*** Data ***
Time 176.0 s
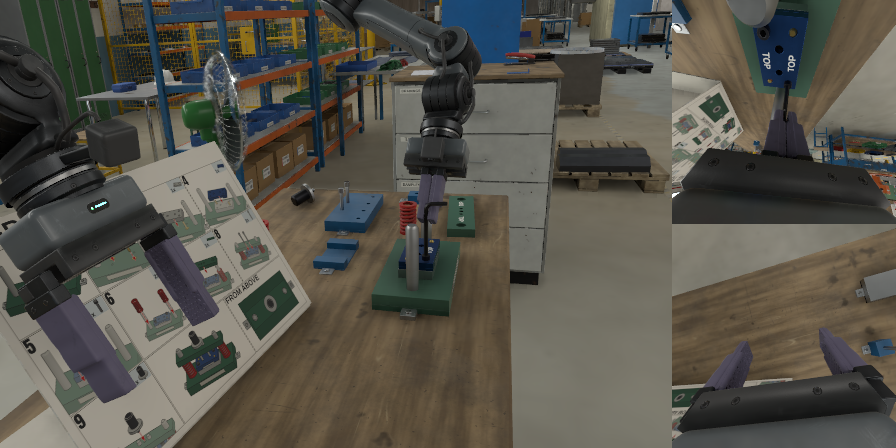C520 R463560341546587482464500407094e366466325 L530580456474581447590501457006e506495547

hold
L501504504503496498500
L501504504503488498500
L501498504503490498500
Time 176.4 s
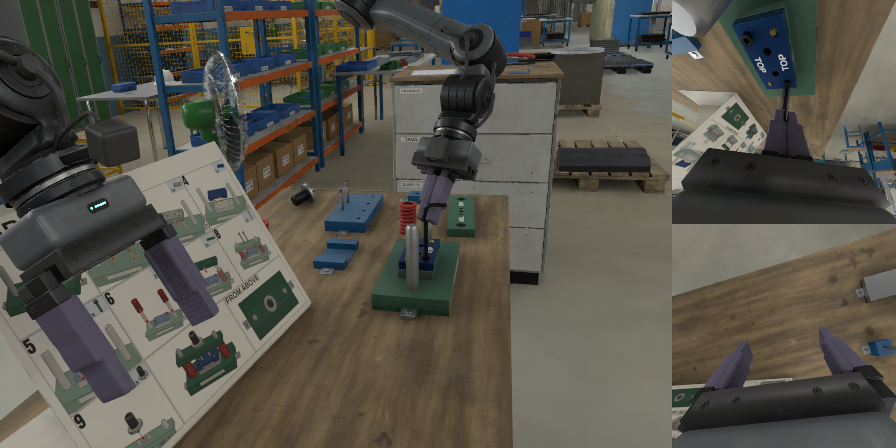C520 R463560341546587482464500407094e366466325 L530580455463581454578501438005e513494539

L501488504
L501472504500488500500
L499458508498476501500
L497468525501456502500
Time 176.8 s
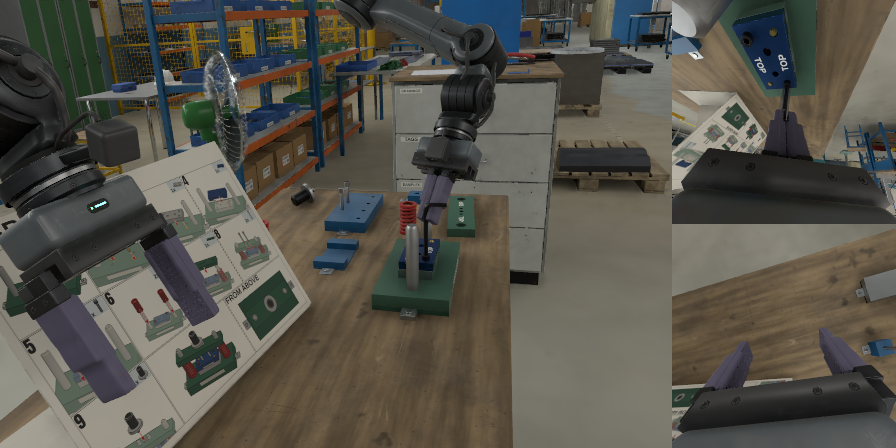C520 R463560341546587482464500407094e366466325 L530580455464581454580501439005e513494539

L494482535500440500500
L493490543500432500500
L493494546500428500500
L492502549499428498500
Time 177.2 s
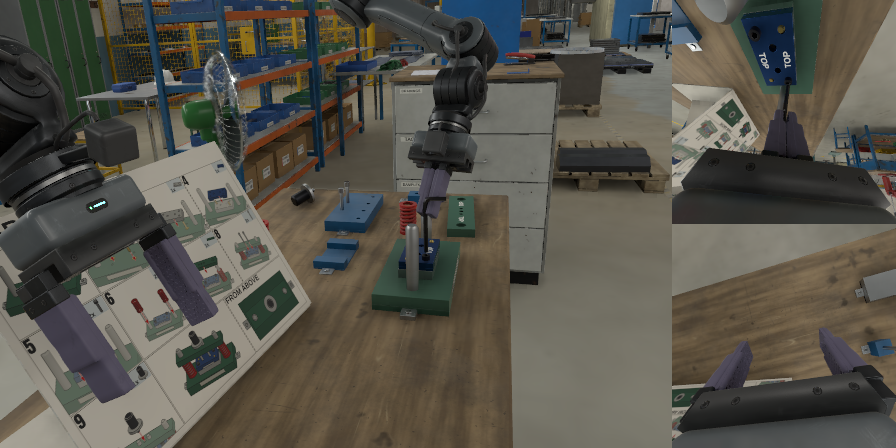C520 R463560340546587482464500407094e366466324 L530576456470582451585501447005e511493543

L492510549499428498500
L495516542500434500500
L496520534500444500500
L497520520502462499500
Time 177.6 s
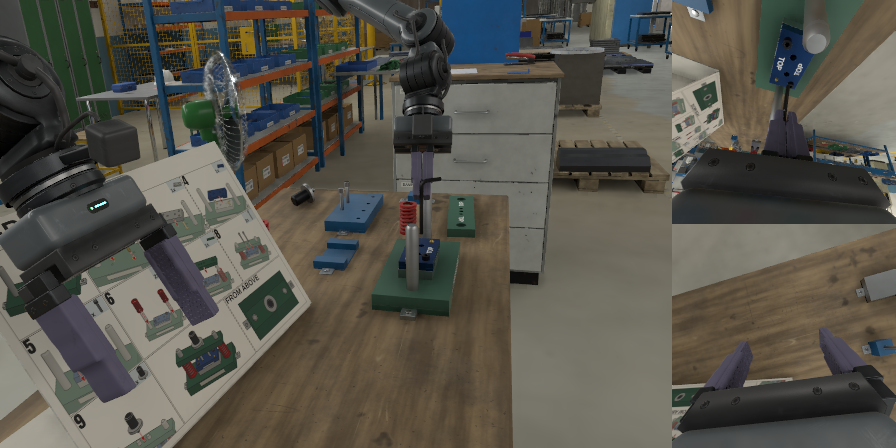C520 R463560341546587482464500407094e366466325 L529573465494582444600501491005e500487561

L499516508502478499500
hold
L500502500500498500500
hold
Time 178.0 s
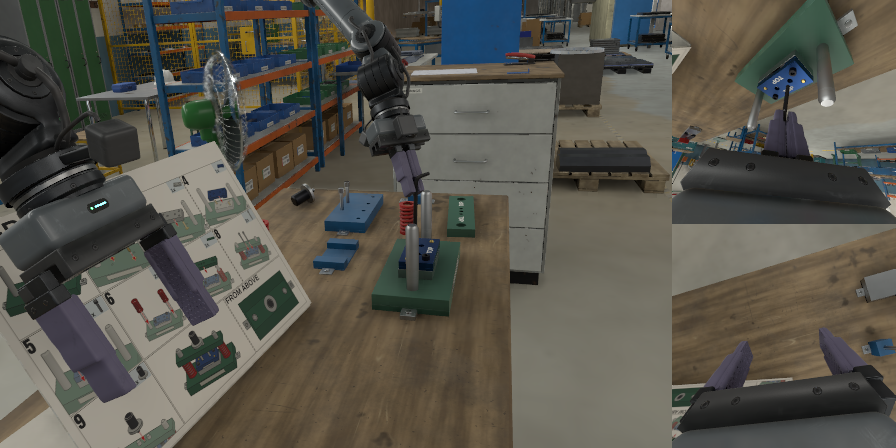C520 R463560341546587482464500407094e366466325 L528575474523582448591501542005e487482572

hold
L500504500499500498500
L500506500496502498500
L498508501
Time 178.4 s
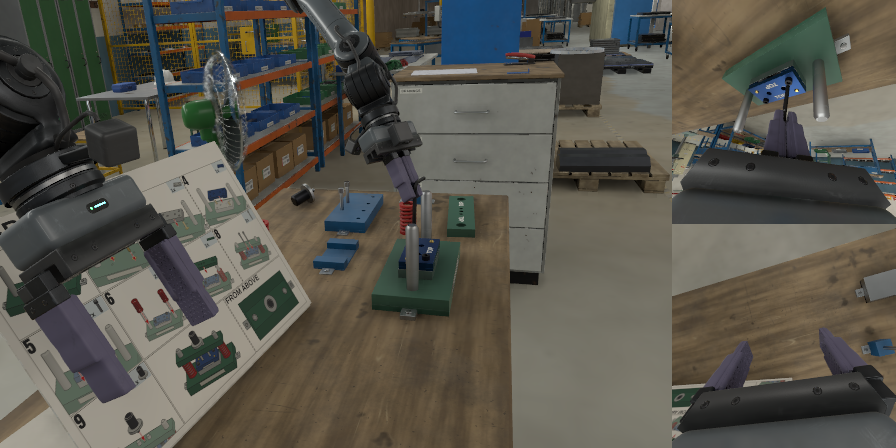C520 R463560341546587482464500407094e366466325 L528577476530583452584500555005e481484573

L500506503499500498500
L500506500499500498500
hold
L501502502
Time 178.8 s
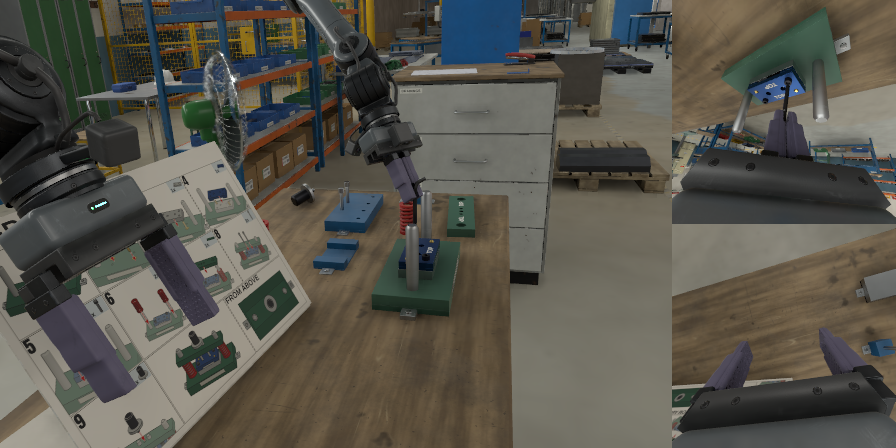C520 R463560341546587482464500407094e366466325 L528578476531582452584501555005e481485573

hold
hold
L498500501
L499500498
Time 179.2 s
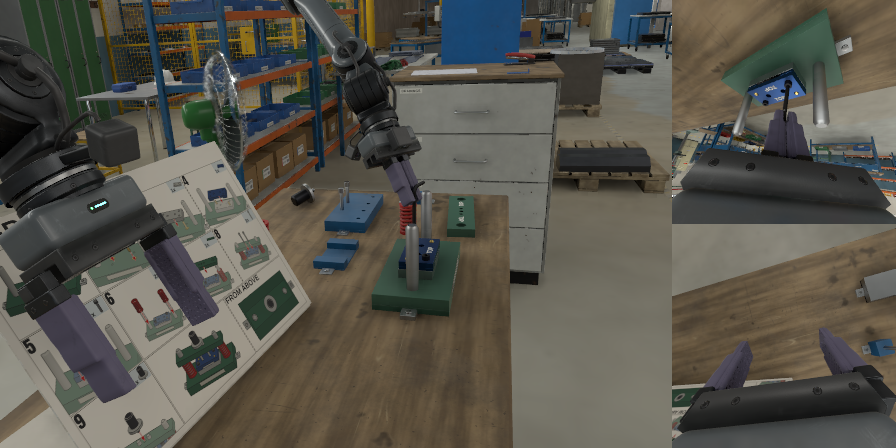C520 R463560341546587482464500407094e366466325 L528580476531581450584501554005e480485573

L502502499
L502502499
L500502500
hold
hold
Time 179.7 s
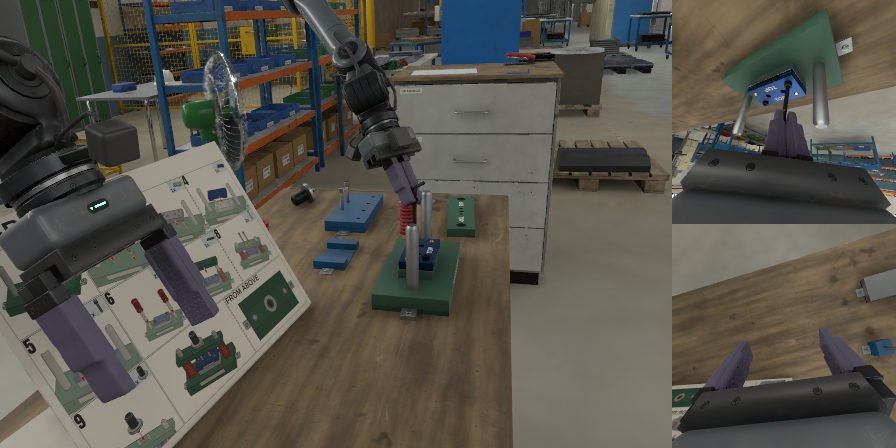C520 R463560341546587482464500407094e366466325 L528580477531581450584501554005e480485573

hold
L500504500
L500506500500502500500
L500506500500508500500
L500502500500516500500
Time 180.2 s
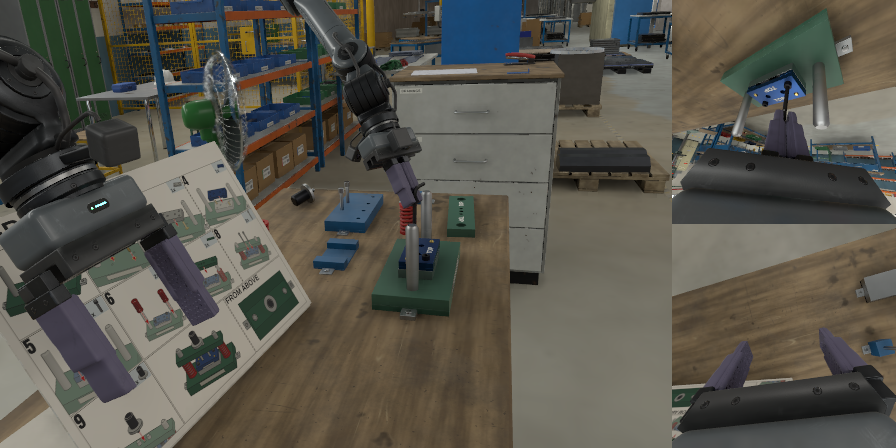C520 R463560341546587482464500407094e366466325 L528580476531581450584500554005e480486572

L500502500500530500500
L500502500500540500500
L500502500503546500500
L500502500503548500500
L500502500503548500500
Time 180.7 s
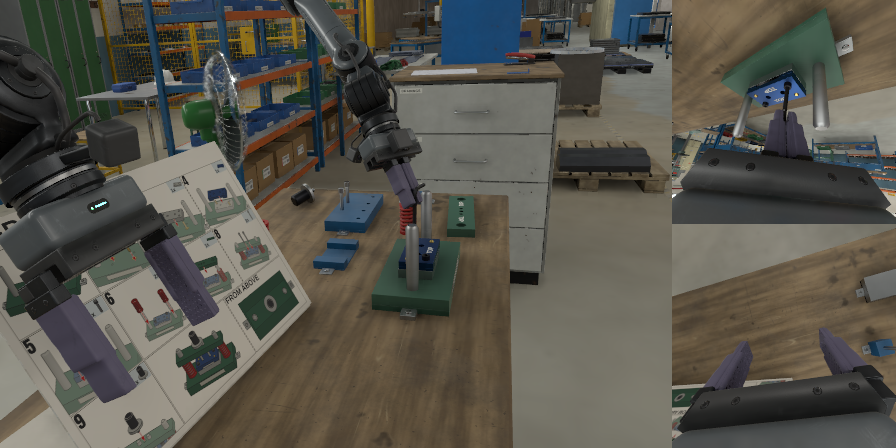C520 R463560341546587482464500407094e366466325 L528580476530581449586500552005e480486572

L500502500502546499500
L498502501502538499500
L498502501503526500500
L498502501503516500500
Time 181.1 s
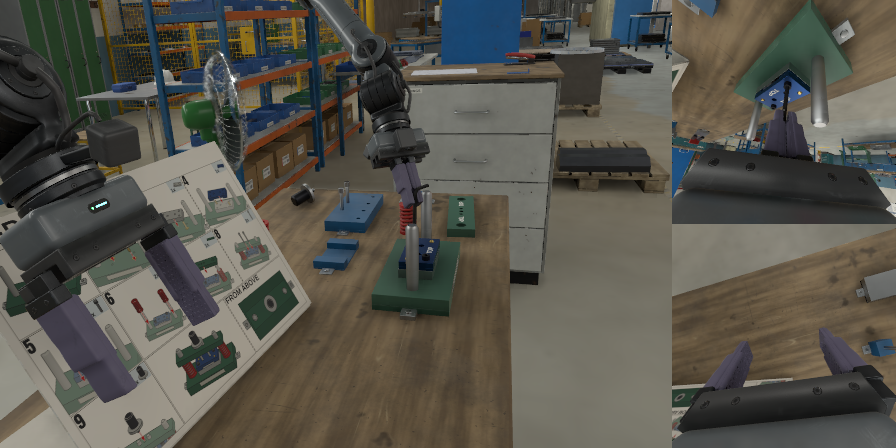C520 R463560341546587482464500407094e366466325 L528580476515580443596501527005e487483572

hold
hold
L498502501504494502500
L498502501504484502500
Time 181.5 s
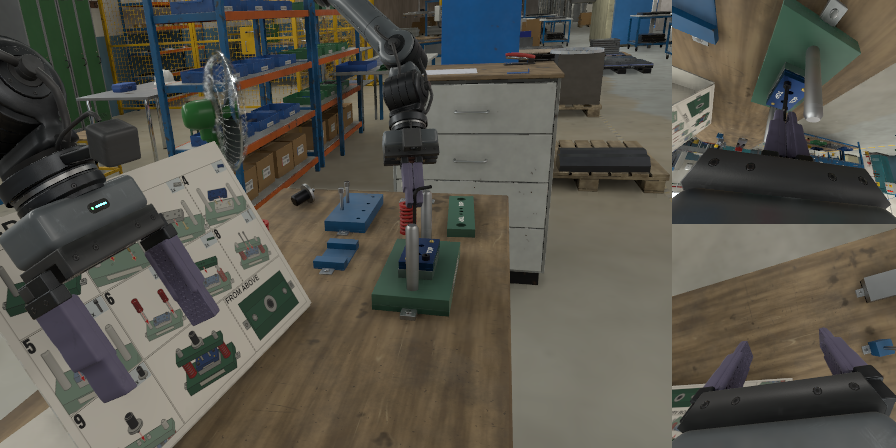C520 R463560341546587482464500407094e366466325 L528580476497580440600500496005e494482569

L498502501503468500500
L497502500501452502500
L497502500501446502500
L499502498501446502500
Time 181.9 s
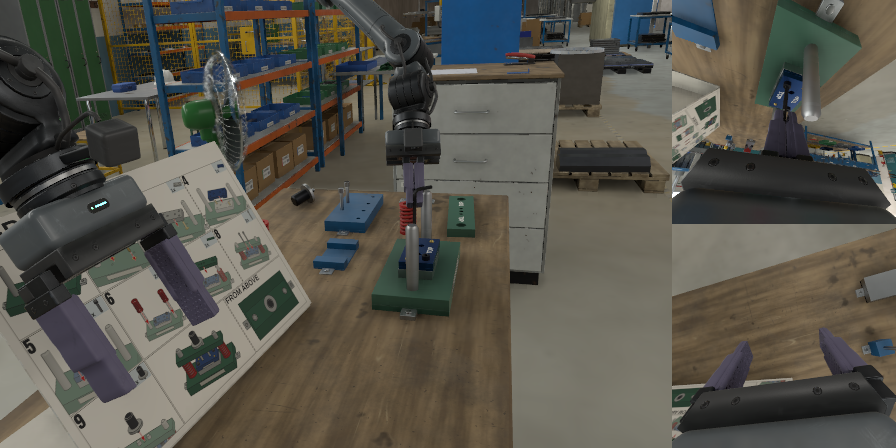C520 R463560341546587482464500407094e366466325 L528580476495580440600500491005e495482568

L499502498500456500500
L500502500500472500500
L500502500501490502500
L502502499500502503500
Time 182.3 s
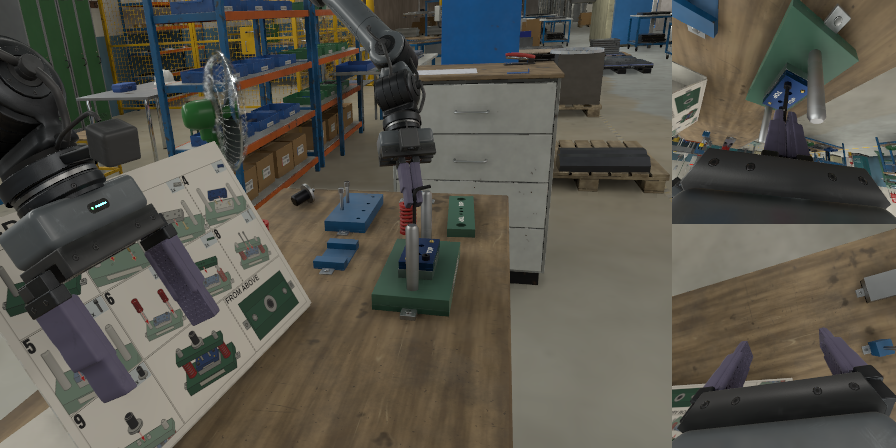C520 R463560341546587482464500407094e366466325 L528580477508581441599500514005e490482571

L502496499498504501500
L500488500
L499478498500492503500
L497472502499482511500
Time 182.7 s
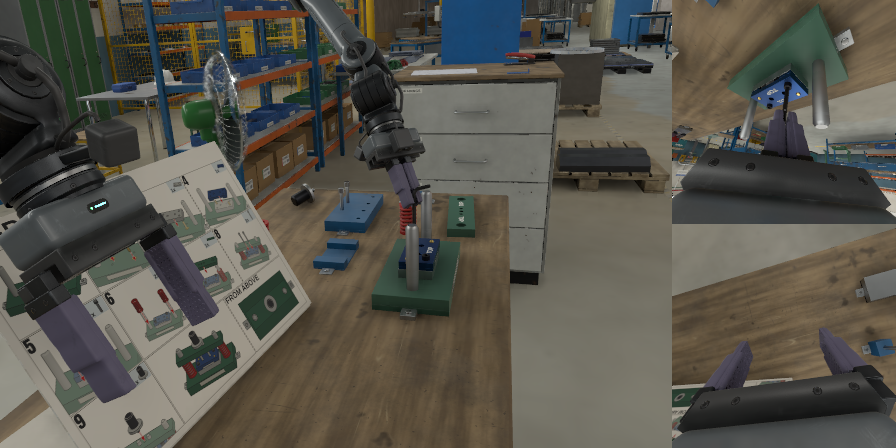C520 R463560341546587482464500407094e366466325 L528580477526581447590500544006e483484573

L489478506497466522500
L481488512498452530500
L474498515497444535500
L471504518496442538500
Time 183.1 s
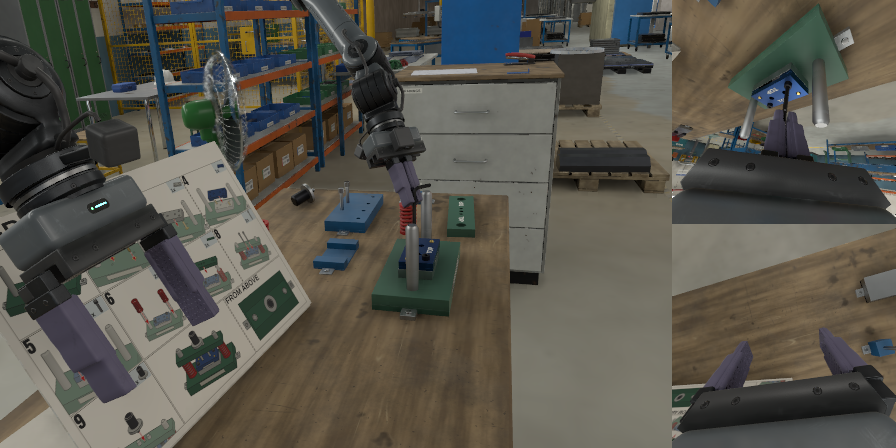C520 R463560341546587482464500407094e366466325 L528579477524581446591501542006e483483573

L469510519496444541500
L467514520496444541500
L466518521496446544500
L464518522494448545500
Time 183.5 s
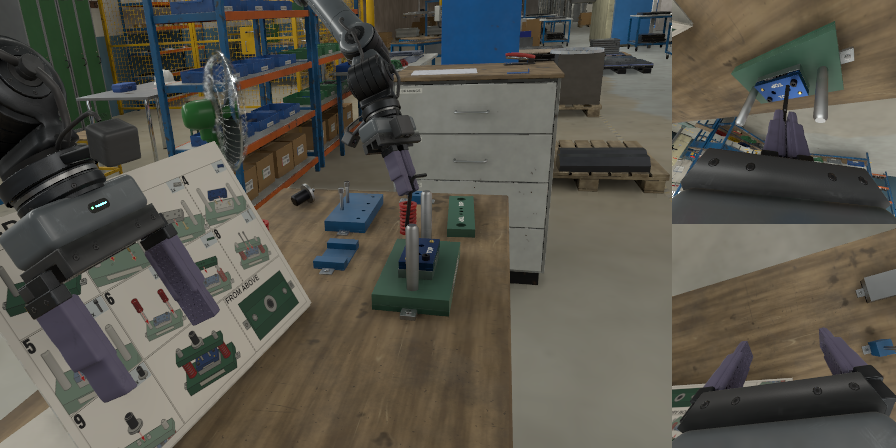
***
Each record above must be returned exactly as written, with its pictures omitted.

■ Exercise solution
Time 176.0 s
C520 R463560341546587482464500407094e366466325 L530580456474581447590501457006e506495547

hold
L501504504503496498500
L501504504503488498500
L501498504503490498500
Time 176.4 s
C520 R463560341546587482464500407094e366466325 L530580455463581454578501438005e513494539

L501488504
L501472504500488500500
L499458508498476501500
L497468525501456502500
Time 176.8 s
C520 R463560341546587482464500407094e366466325 L530580455464581454580501439005e513494539

L494482535500440500500
L493490543500432500500
L493494546500428500500
L492502549499428498500
Time 177.2 s
C520 R463560340546587482464500407094e366466324 L530576456470582451585501447005e511493543

L492510549499428498500
L495516542500434500500
L496520534500444500500
L497520520502462499500
Time 177.6 s
C520 R463560341546587482464500407094e366466325 L529573465494582444600501491005e500487561

L499516508502478499500
hold
L500502500500498500500
hold
Time 178.0 s
C520 R463560341546587482464500407094e366466325 L528575474523582448591501542005e487482572

hold
L500504500499500498500
L500506500496502498500
L498508501
Time 178.4 s
C520 R463560341546587482464500407094e366466325 L528577476530583452584500555005e481484573

L500506503499500498500
L500506500499500498500
hold
L501502502
Time 178.8 s
C520 R463560341546587482464500407094e366466325 L528578476531582452584501555005e481485573

hold
hold
L498500501
L499500498
Time 179.2 s
C520 R463560341546587482464500407094e366466325 L528580476531581450584501554005e480485573

L502502499
L502502499
L500502500
hold
hold
Time 179.7 s
C520 R463560341546587482464500407094e366466325 L528580477531581450584501554005e480485573

hold
L500504500
L500506500500502500500
L500506500500508500500
L500502500500516500500
Time 180.2 s
C520 R463560341546587482464500407094e366466325 L528580476531581450584500554005e480486572

L500502500500530500500
L500502500500540500500
L500502500503546500500
L500502500503548500500
L500502500503548500500
Time 180.7 s
C520 R463560341546587482464500407094e366466325 L528580476530581449586500552005e480486572

L500502500502546499500
L498502501502538499500
L498502501503526500500
L498502501503516500500
Time 181.1 s
C520 R463560341546587482464500407094e366466325 L528580476515580443596501527005e487483572

hold
hold
L498502501504494502500
L498502501504484502500
Time 181.5 s
C520 R463560341546587482464500407094e366466325 L528580476497580440600500496005e494482569

L498502501503468500500
L497502500501452502500
L497502500501446502500
L499502498501446502500
Time 181.9 s
C520 R463560341546587482464500407094e366466325 L528580476495580440600500491005e495482568

L499502498500456500500
L500502500500472500500
L500502500501490502500
L502502499500502503500
Time 182.3 s
C520 R463560341546587482464500407094e366466325 L528580477508581441599500514005e490482571

L502496499498504501500
L500488500
L499478498500492503500
L497472502499482511500
Time 182.7 s
C520 R463560341546587482464500407094e366466325 L528580477526581447590500544006e483484573

L489478506497466522500
L481488512498452530500
L474498515497444535500
L471504518496442538500
Time 183.1 s
C520 R463560341546587482464500407094e366466325 L528579477524581446591501542006e483483573

L469510519496444541500
L467514520496444541500
L466518521496446544500
L464518522494448545500
Time 183.5 s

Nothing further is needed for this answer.